E' bastato un pareggio per ricrollare nel discorso cessione di un intero lotto di giocatori. Da Yildiz a Thuram a Bremer e Conceicao: tutti i migliori della Rosa a causa dell'atteggiamento che ha portato all'1-1 contro il già retrocesso Hellas Verona, ancora una volta messi sul mercato se la Champions non dovesse essere centrata. Era dal pareggio col Sassuolo, prima della famosa pausa Nazionale, il 22 marzo che la paura di non qualificarsi alla prossima massima competizione europea catalizzava l'attenzione mediatica attorno la Juventus. E' giusto quindi tornare adesso a parlare di possibile debacle? Ne abbiamo parlato insieme al collega del Tuttosport, Paolo Pirisi, questa mattina durante RBN Cafè. "La Juve deve da qui al 30 giugno per obbligo del fair play finanziario incassare almeno 30 milioni di euro e questo non dipende dal quarto posto, va oltre. La Juve avrà bisogno di quegli introiti, ma diventa complicato gestire alcune voci. Il rinnovo di Spalletti al di là del posizionamento è una garanzia per far rimanere a Torino i Big, quelli che hanno reso meglio sotto la sua guida. E' chiaro che però un sacrificio dovrà essere fatto, ma non è detto che sia uno di prima fascia.

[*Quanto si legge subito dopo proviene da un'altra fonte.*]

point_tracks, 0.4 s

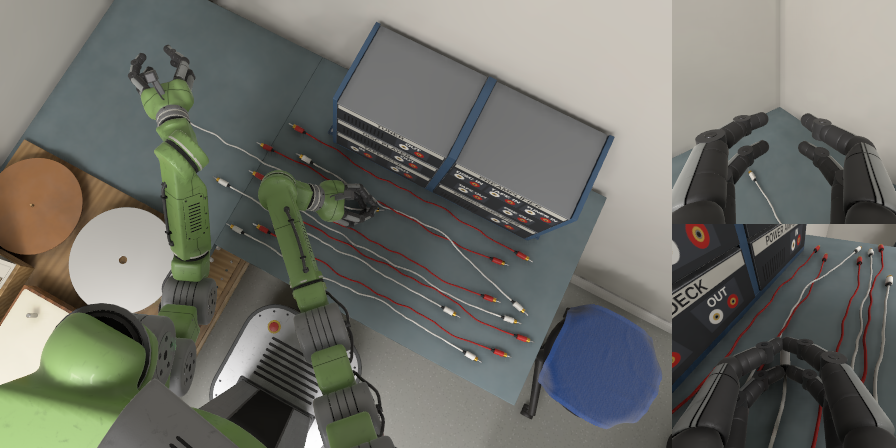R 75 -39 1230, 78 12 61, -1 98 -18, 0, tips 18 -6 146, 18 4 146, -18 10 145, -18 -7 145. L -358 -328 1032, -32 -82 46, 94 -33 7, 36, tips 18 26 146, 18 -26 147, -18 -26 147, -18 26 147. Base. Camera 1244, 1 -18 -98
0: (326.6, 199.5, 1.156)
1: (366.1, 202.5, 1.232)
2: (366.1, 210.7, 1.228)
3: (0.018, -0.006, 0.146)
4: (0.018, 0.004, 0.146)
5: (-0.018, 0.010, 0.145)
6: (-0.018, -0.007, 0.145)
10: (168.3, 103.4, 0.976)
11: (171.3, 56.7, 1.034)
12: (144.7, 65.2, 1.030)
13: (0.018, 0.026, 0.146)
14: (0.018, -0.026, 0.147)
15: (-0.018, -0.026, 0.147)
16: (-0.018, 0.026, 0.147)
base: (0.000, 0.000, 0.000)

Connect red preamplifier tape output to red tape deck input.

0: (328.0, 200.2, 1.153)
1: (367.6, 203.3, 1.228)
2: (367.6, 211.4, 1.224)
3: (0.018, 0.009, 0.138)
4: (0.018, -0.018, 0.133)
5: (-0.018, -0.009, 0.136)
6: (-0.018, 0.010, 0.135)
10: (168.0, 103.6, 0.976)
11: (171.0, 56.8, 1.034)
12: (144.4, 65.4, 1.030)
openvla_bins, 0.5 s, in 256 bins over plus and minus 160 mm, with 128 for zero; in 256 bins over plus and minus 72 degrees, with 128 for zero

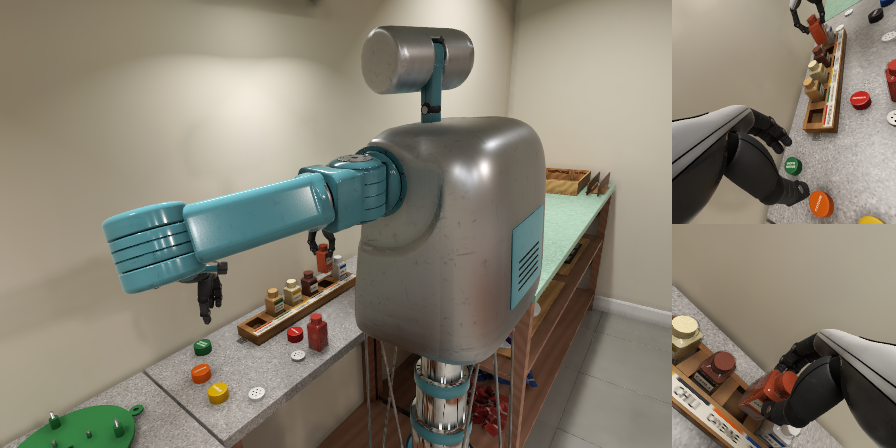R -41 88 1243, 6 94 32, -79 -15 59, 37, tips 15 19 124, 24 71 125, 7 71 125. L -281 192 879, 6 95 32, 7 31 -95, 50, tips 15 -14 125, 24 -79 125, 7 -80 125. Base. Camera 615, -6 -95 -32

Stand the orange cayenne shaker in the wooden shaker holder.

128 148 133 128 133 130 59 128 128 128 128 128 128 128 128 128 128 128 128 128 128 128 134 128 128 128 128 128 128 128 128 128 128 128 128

Per Big intendo i giocatori che hanno appena rinnovato, penso a Yildiz, Locatelli, Mckennie e Kalulu. Sugli altri ci sarà una riflessione immagino, ovvero Cambiaso, Thuram, Bremer. Intorno a loro dipenderanno anche le strategie future anche in entrata e forse alla fine l'indiziato numero uno potrebbe essere Bremer".